Foundation
- Founder: Aizu Hyūga-no-Kami Iko (c.1452–1538)
- Date founded: c.1490
- Period founded: Sengoku period (mid-15th century–mid-17th century)

Current information
- Current headmaster: None
- Current headquarters: None

Arts taught
- Art: Description
- Kenjutsu: Sword art

Descendant schools
- Yagyū Shinkage-ryū • Kashima Shinden Jikishinkage-ryū • Oishi Shinkage-ryū Kenjutsu

= Kage-ryū (Aizu) =

Traditional school of Japanese swordsmanship

Kage-ryū (陰流) is a traditional school (koryū) of swordsmanship (kenjutsu) founded by Aizu Hyūga-no-Kami Iko (c. 1452-1538) in c. 1490. This school is also sometimes called Aizu Kage-ryū after the name of its founder.
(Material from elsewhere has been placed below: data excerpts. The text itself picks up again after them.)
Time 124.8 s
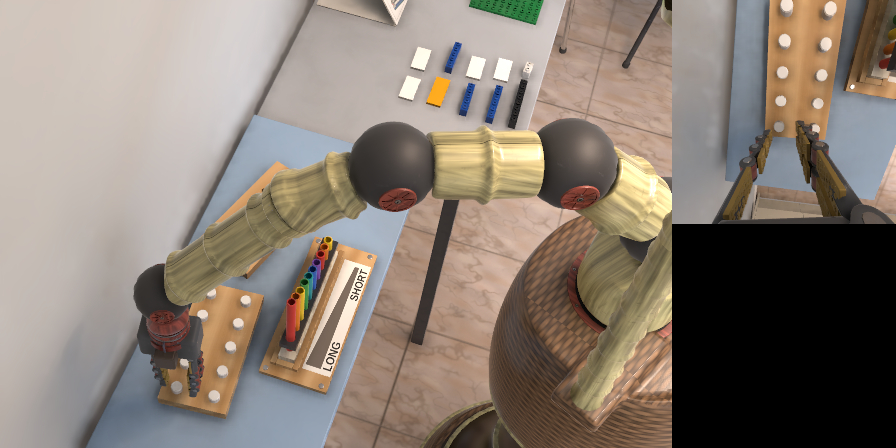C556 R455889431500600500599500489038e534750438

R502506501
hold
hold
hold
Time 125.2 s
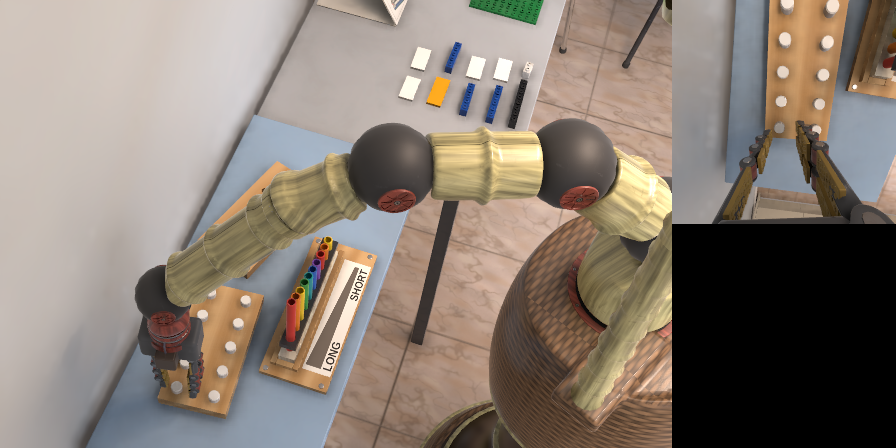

The founder was also known as Aizu Ikōsai Hisatada, and his surname is sometimes written as "Aisu" instead of "Aizu".

==Legacy==

Aizu had two primary students, his son Aizu Koshichiro, and Kamiizumi Hidetsugu --also known as Kamiizumi Ise-no-Kami Nobutsuna -- a famous swordsman and founder of Shinkage-ryū (新陰流), which would be renamed Yagyū Shinkage-ryū by Nobutsuna's equally famous student Yagyū Sekishūsai Muneyoshi.

==Modern practice==

Today, the Kage-ryū of Aizu Hyūga-no-Kami Iko exists only through its influence of later schools of swordsmanship, such as Yagyū Shinkage-ryū and Kashima Shinden Jikishinkage-ryū, and the many schools that they in turn influenced.